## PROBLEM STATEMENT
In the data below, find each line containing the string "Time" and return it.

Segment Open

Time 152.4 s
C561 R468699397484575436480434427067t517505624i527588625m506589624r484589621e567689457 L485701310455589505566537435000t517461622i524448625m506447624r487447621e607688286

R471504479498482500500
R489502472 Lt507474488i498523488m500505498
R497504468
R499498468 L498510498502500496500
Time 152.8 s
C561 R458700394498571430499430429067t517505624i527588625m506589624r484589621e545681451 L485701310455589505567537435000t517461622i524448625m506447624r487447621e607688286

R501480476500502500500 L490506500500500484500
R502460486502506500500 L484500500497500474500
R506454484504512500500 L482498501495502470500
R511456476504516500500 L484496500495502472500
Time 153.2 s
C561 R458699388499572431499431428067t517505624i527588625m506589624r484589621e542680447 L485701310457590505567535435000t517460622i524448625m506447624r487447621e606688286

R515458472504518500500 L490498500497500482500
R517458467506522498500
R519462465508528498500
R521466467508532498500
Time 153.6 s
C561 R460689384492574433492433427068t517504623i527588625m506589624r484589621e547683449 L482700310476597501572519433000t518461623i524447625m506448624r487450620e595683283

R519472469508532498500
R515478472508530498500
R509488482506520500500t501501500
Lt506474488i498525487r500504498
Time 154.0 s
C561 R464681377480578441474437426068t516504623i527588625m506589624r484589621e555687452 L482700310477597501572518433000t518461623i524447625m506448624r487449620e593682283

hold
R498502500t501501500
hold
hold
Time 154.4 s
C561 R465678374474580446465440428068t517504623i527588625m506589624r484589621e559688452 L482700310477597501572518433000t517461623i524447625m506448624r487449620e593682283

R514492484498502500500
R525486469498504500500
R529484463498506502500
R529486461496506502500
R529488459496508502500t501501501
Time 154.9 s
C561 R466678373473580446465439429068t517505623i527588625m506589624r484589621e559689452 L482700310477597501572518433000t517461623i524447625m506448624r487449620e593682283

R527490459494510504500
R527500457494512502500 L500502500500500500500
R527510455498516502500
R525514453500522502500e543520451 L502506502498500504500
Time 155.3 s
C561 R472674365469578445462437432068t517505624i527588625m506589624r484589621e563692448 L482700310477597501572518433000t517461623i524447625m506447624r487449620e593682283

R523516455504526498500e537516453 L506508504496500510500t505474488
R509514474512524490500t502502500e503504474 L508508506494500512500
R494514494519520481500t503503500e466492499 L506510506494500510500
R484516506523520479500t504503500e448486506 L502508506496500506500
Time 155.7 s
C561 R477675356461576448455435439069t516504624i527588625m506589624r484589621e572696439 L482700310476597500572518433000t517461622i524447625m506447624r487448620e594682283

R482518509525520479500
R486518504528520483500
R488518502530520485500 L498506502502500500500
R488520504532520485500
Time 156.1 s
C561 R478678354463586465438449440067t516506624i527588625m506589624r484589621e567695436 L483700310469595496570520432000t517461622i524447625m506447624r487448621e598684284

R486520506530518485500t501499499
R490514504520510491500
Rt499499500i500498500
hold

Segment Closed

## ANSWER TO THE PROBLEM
Time 152.4 s
Time 152.8 s
Time 153.2 s
Time 153.6 s
Time 154.0 s
Time 154.4 s
Time 154.9 s
Time 155.3 s
Time 155.7 s
Time 156.1 s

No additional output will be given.